Good News, Doodlers! Psychologists Say Adult Coloring Books Actually Do Lower Stress

Coloring tends to reduce bad moods—but it's still no substitute for legitimate art therapy.

Photo by Maxime De Ruyck.

Adult coloring books have, over the past two years, become one of the biggest sales phenomena to hit the modern publishing industry. Approximately 12 million adult coloring books sold in the US in 2015, boosting the sale of adult nonfiction by 6.6 percent and causing a global colored-pencil shortage.

Many attribute the trend to the purported therapeutic benefits of coloring—which, it turns out, are not just for children. The promotional copy on many of the books claims that the activity can reduce stress and promote mindfulness.

One of the most popular coloring books this year, Calm the F*ck Down—currently ranked among the top 100 best-selling books on Amazon—is filled with trippy patterns and sassy self-help sayings like, “Something to do until the Valium kicks in.”

But do the books really provide these far-reaching benefits? To find out, researchers at New Zealand’s University of Otago put the claims to the test.

For a recent study published in the Creativity Research Journal, psychologists gave 115 young women either a coloring book or a book of puzzles. Each day for seven days, the participants colored in pictures of animals, mandalas, and nature scenes, or completed non-artistic puzzles, like Sudoku and word searches. They also rated their stress, depression, and anxiety levels before and after completing the activities. (None of the participants reported severe symptoms.)

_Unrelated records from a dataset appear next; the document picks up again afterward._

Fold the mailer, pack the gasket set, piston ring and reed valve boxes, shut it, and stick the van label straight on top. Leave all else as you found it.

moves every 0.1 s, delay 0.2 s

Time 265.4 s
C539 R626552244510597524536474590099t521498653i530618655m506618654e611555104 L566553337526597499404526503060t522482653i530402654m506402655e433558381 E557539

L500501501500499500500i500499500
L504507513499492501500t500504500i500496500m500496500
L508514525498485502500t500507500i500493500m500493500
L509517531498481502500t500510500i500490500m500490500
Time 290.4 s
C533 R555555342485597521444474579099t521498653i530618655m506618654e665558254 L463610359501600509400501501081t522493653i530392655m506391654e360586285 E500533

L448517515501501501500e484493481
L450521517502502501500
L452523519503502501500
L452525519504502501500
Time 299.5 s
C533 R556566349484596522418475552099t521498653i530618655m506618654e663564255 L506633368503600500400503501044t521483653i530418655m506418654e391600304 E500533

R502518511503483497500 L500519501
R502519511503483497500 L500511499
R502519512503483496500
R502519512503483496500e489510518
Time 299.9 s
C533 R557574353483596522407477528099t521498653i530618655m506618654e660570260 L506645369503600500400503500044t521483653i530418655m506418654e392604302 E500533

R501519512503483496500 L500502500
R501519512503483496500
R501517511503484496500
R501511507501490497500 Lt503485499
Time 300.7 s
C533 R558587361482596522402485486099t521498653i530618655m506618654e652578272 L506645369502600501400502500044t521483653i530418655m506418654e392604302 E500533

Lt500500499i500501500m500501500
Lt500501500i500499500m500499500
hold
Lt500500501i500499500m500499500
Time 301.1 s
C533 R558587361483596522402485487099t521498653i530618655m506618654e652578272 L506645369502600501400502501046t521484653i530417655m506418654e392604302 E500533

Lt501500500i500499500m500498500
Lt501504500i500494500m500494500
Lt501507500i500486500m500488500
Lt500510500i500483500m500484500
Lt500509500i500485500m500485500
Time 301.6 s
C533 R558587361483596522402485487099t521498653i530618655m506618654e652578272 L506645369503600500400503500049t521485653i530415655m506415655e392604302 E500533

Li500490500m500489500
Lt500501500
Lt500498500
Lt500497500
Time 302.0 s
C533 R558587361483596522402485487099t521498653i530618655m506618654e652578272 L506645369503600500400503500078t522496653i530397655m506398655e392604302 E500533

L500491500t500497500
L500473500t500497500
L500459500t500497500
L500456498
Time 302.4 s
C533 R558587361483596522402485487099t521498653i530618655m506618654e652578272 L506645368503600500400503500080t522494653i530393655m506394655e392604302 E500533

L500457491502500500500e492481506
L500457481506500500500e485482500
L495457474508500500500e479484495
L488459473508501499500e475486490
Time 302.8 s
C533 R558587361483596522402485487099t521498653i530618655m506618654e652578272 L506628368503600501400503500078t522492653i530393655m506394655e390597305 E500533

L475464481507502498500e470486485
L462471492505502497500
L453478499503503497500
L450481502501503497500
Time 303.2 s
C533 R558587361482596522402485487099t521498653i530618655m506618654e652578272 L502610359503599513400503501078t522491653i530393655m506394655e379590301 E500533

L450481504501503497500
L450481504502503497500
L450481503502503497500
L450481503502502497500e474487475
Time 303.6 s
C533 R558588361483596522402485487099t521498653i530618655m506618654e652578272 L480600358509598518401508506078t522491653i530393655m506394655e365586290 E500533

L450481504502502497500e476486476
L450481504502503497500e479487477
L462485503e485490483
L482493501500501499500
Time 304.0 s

The study ultimately confirms what some others have found in the past: that the coloring exercises did—to a small, short-term degree—reduce symptoms of depression and anxiety. The puzzle exercises, on the other hand, didn’t have the same effect. Both categories, however, seemed to improve participants’ “mindfulness” by small margins.

“Coloring could be considered an act of everyday, of little c creativity in much the same way as gardening or gourmet cooking,” the paper says.

Other researchers, however, caution against the use of coloring books as a substitute for more traditional art therapy. “What many of these studies are lacking is the presence of a trained art therapist during the art-making portions of the experiments and the verbal processing of the art product created—both are crucial components of art therapy practice,” write the authors of a recent study in the Canadian Art Therapy Association Journal.

The researchers compared the after-effects experienced by adults who used coloring books with those who worked in a studio with art supplies and a trained art therapist who provided discussion and guidance, but no explicit direction. The results showed that both activities reduced negative feelings of stress and anxiety, but only the studio practice improved subjects’ already positive moods, offering heightened feelings of self-efficacy and creative agency.

“For many adults, entering an art studio, having a blank page in front of them, and being asked to create art can be quite an anxiety-provoking experience, so much so that most of them avoid this experience altogether,” the researchers say. “Yet it is precisely through having this initial discomfort and leaning into it, rather than stepping away from it, that leads to a change in one’s view of self.”